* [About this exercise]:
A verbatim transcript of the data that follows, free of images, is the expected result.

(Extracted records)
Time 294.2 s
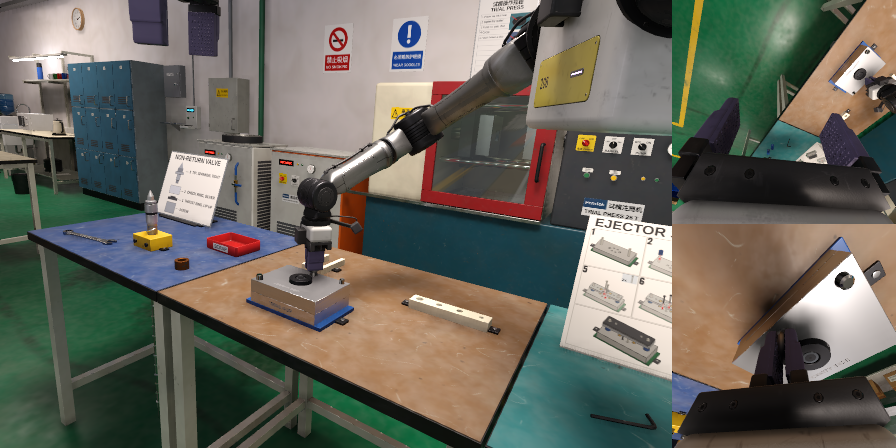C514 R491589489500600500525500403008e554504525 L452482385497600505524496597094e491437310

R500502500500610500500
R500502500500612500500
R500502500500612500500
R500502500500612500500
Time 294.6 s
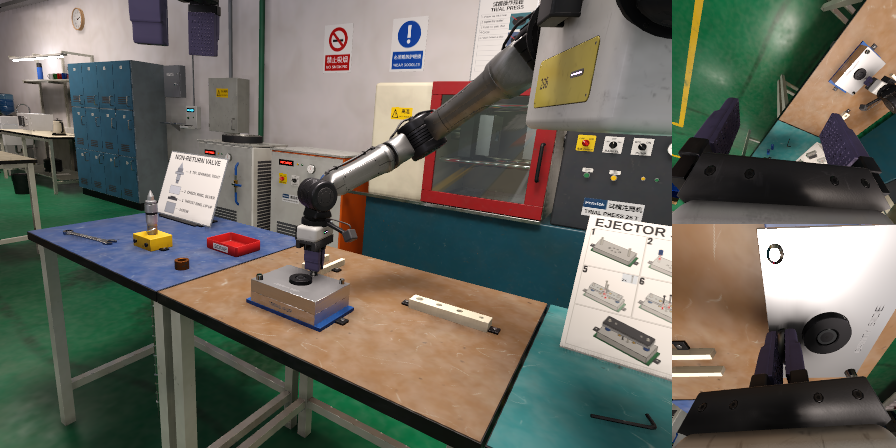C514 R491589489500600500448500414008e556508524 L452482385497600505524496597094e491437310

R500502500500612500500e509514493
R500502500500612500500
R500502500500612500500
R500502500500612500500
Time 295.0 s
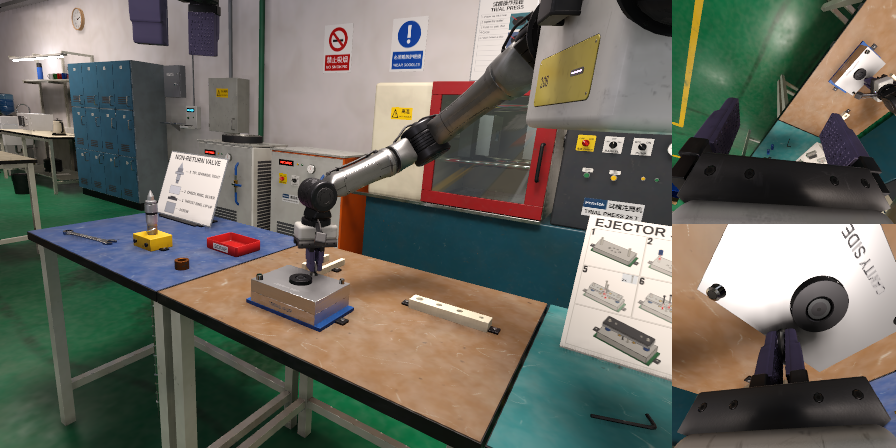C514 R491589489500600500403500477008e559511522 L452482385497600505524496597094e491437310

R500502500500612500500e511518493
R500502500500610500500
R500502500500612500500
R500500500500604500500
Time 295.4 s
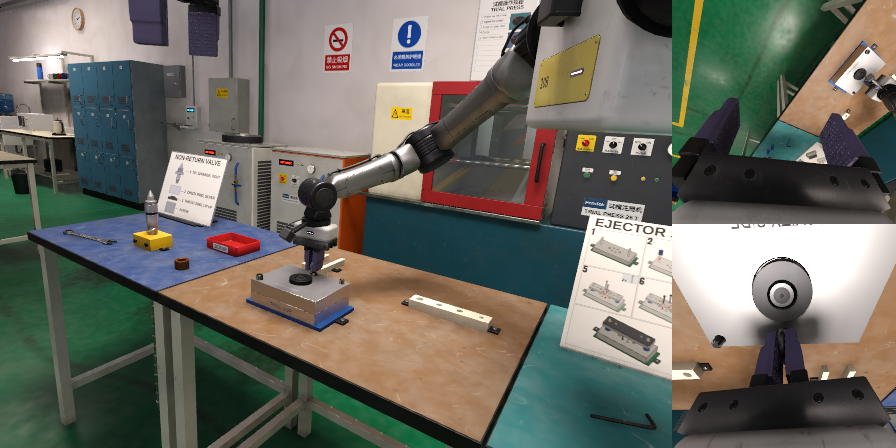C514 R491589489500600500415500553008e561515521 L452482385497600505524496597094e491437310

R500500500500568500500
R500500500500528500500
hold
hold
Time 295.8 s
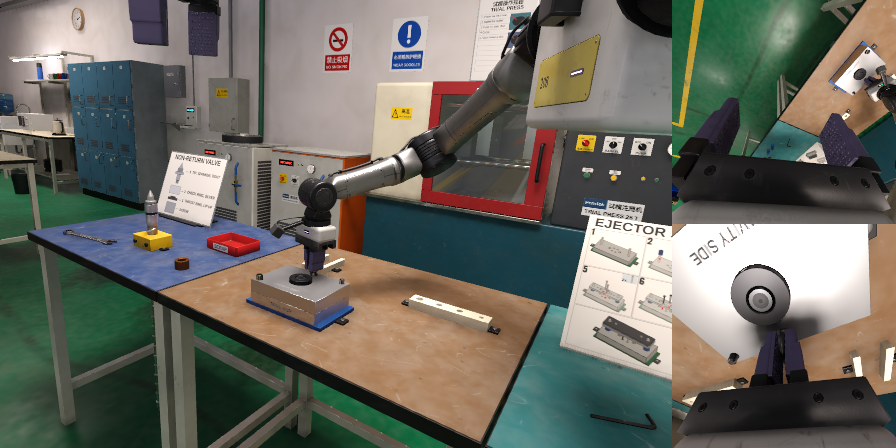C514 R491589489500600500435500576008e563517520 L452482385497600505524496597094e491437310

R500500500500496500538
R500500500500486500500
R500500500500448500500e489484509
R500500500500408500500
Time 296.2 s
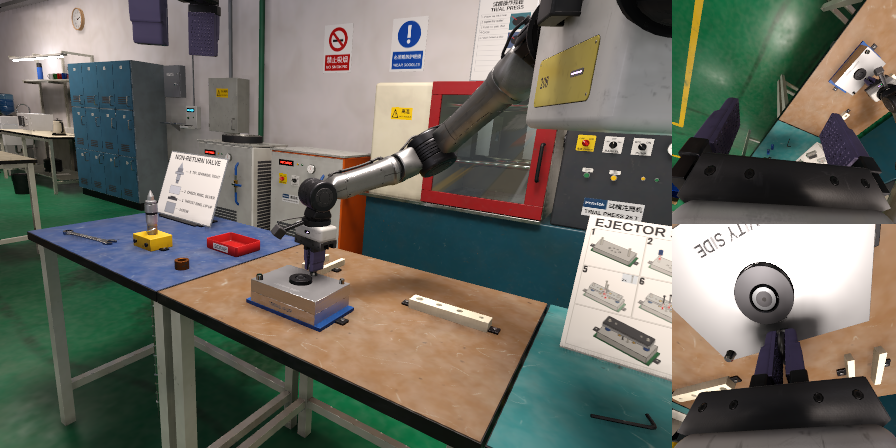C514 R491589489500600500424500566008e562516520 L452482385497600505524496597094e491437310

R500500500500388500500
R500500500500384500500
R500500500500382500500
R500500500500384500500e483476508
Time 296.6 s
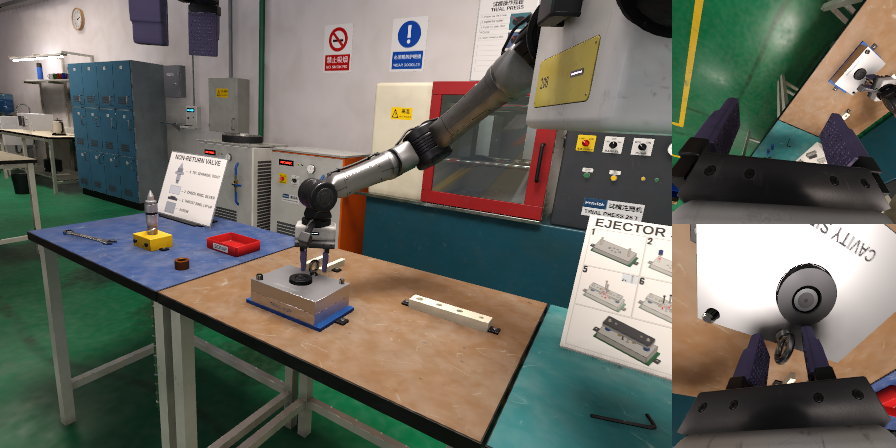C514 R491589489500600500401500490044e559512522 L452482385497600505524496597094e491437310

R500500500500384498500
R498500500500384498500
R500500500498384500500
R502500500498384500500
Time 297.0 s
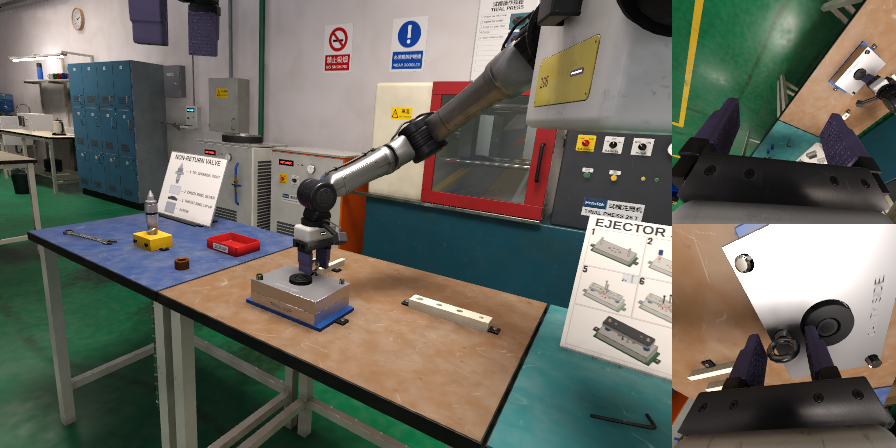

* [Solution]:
Time 294.2 s
C514 R491589489500600500525500403008e554504525 L452482385497600505524496597094e491437310

R500502500500610500500
R500502500500612500500
R500502500500612500500
R500502500500612500500
Time 294.6 s
C514 R491589489500600500448500414008e556508524 L452482385497600505524496597094e491437310

R500502500500612500500e509514493
R500502500500612500500
R500502500500612500500
R500502500500612500500
Time 295.0 s
C514 R491589489500600500403500477008e559511522 L452482385497600505524496597094e491437310

R500502500500612500500e511518493
R500502500500610500500
R500502500500612500500
R500500500500604500500
Time 295.4 s
C514 R491589489500600500415500553008e561515521 L452482385497600505524496597094e491437310

R500500500500568500500
R500500500500528500500
hold
hold
Time 295.8 s
C514 R491589489500600500435500576008e563517520 L452482385497600505524496597094e491437310

R500500500500496500538
R500500500500486500500
R500500500500448500500e489484509
R500500500500408500500
Time 296.2 s
C514 R491589489500600500424500566008e562516520 L452482385497600505524496597094e491437310

R500500500500388500500
R500500500500384500500
R500500500500382500500
R500500500500384500500e483476508
Time 296.6 s
C514 R491589489500600500401500490044e559512522 L452482385497600505524496597094e491437310

R500500500500384498500
R498500500500384498500
R500500500498384500500
R502500500498384500500
Time 297.0 s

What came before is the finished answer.